When you move somewhere new and no one knows you, a couple opportunities present themselves.
You get a fresh start. A chance to choose how you want to show up - to redefine yourself and how people will experience you. You choose what you will commit to and where you want to lay low. This, of course, is only if you make yourself conscious of this and take advantage of the opportunity.
You also instantly lose your ‘notoriety’ - not in the public sense of that but in the sense that there were numerous people who knew your strengths, your accomplishments, your sense of humor, what they could turn to you for, people who enjoyed being with you.
This second point is an opportunity too but it can be a harder one to embrace.
A few years ago when I moved from New Brunswick, Canada to Massachusetts to Bill’s world I left what had been home for decades to a place where no one knew me. I began to know my in-laws truly after moving.

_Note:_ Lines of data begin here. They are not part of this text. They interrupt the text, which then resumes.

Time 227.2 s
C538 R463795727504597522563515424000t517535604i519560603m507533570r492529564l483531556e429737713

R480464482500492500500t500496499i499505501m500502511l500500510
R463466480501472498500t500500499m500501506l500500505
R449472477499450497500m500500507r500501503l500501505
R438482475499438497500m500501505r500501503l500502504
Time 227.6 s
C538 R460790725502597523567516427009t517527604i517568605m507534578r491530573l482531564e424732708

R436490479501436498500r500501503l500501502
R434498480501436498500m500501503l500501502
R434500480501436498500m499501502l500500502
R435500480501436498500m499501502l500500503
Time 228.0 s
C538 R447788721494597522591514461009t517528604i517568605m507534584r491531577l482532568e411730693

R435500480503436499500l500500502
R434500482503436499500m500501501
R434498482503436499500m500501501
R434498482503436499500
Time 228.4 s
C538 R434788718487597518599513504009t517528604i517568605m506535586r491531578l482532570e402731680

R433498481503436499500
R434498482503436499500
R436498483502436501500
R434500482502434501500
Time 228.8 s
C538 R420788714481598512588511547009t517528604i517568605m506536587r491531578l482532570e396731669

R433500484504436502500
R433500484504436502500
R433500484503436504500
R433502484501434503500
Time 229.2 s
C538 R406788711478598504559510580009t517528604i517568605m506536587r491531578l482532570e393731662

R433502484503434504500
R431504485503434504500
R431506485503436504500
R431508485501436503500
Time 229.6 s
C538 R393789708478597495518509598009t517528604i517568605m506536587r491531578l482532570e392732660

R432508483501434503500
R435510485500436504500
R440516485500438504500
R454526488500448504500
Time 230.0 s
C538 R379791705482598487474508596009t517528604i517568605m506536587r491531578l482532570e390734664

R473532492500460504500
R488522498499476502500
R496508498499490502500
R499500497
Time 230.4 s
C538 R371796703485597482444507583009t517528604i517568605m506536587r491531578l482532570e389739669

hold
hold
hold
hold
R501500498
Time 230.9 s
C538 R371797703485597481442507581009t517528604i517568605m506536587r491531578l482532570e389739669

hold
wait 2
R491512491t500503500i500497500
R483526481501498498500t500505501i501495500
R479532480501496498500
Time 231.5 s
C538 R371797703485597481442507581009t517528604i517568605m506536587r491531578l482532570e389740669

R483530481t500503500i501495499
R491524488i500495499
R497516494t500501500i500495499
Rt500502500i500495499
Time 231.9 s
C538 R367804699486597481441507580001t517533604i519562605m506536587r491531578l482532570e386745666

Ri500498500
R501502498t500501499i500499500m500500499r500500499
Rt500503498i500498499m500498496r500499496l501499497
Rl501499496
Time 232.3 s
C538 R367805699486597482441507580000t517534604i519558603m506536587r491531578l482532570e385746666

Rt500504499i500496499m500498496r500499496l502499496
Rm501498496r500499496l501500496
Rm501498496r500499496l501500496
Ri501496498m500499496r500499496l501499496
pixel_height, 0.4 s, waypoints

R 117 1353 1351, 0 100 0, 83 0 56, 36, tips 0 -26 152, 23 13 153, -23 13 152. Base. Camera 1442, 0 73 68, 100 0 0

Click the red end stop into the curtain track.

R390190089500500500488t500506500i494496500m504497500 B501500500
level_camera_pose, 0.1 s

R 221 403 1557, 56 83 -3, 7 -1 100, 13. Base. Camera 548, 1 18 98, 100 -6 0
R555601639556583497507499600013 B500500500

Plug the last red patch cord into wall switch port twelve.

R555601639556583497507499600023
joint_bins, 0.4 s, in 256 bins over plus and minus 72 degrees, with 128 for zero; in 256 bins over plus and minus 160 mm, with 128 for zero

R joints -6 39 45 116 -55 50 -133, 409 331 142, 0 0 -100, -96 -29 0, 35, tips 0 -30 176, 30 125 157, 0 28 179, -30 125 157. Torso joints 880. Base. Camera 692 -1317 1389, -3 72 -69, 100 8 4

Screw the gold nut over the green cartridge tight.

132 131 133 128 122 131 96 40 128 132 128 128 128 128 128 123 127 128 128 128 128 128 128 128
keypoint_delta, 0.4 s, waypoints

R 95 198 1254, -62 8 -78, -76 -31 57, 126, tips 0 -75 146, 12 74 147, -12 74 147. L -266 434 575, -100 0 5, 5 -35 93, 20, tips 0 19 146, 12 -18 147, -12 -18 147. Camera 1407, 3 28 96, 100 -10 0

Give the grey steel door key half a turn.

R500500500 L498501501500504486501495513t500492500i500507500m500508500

During those months it was interesting to be out somewhere with Bill and have people react to his name. ‘Oh, are you an Orr from the dealership?’. Bill’s family name meant something where we were living. It was fascinating to be known only for that inherited characteristic.
Now, in Texas, people don’t know the name Orr. (I hardly ever even hear ‘Are you related to Bobby Orr?’). People don’t know Bill and I where we live now.
There are benefits from new starts and I think some of these benefits we can get without moving to a new country, city or town.
We can get attached to our ego and the kudos we get from it without even knowing how attached and dependent we are on that. Fresh starts let us lay that down and just be known and loved for our core self. People in Wimberley that I hang out with now have never heard me speak, likely don’t read my blog, have never been coached by me or counseled by me and yet seem to enjoy my company. Cool.
When we receive attention and feedback based on accomplishments and performance sometimes we don’t get to enjoy the more basic sensation of purely being enjoyed without performing. New relationships are an opportunity to NOT present what we’ve done, ‘who we are’ through performance, degrees, who we know, etc. This may be scary but it is also so rewarding.
I can only imagine that it is like when a celebrity finds a little getaway place where nobody knows who they are. We all have that but on a different scale. There’s a weird mix of ‘don’t you know who I am’ and ‘I’m so glad you don’t know who I am’. Freedom and identity loss.
So, without moving how do we get this?
It can be simply moving in to a new club, meet-up, company, etc. We can make these transitions with intentional strategy to not hide behind or ‘benefit’ from telling all the new people in our life about our accomplishments. The benefits will be a chance to strip back how you’ve been used to showing up and rediscovering yourself.
How do you want to be known?
What is it people love you for?
What were you doing just to keep getting your ego stroked (that wasn’t life giving)?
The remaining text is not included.